The Audacity of racist Khin Aung Myint, speaker of Myanmar parliament's upper house


Scores of boats are currently believed to be adrift in the Andaman Sea with up to 10,000 people onboardHundreds of the ethnic minority, mainly Muslim refugees from Myanmar, have made it ashore in the past couple of weeks, despite initially being forced back to sea as countries in the region — including Australia — ruled out taking them in.

And yet, the government of Myanmar, the source country that produced these migrants continues to lie and deny their responsibility for the horrendous crimes that it has been perpetrating against these people. Speaker of Myanmar parliament's upper house, Khin Aung Myint, was in Canberra to help open the new Myanmar Research Centre at the Australian National University (ANU). 

Speaking through a translator Myint today criticized calls for Myanmar to accept the refugees and argued other countries also refused to welcome them. "I want to urge everyone, to look at everyone among these boat people, they cannot speak the Myanmar language, and they don't look like Myanmar people," Mr Myint said.
"When you try to investigate, clearly they are not from Myanmar. "We're also aware that Australia is not accepting them, likewise Myanmar cannot accept them." Myint further asserted, "During the British colonisation, Myanmar was a part of India, and a lot of labourers migrated to Myanmar."

Again, that age old racist excuse: the 'other' people are racially different and they don't speak like 'us.' I am not amused. Yes, the Rohingya people, who are the first settlers in the crescent of the Arakan state are of Indian origin, as were their Chandra rulers before the pale-faced Mongoloids from Tibet and Burma over-ran the place nearly a thousand years ago. To claim that they are a British-era phenomenon is to deny their origin and history. 

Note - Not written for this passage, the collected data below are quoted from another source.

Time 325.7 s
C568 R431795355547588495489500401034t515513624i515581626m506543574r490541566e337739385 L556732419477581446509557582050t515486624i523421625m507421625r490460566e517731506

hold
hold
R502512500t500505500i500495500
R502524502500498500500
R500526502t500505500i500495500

As reported in the ABC news, Myint's is a position the Rohingyan people do not agree with, including Kyaw Min from the Democracy and Human Rights Party.
"Perhaps the human traffickers had brought some Bengali also from Bangladesh," Mr Min said. "It has created a sort of complication. "These people, in my hope should be returned to their native place, and they should be resettled and they should have some opportunities there, so they are not in a circumstance that will compel them to flee their land."  

Mr Min spent years in jail, and has since had his citizenship status changed.
"The international community should be aware of this problem, the seriousness of this problem," he said. 

"The Rohingyas have two options, one to live in their camps and die there soon, or flee from the camp and face some unpredictable risks in the future."
Mr Min has called on the international community to step up.

"These people have the right to enjoy the protections of international community," he said. "If the international community do not engage in their obligation, it is the failure of the international community — [the] so-called civilised world."

The ANU Myanmar Research Centre plans to build on the breadth of knowledge the university has in South-East Asian affairs, according to the School of Asia Pacific Affairs Nicholas Farrelly. "The Myanmar government over many decades now has mistreated this Rohingya population in ways that have forced many people to seek sanctuary elsewhere," he said.

"There are perhaps half a million Rohingya living in relatively insecure conditions across the border in Bangladesh, it's only natural that some will also seek out safe havens across the Andaman Sea. "It's difficult for many Myanmar powerbrokers to directly broach aspects of this particular issue, within Myanmar, the topic of the Rohingya is incredibly sensitive, indeed explosively so," said Farrelly.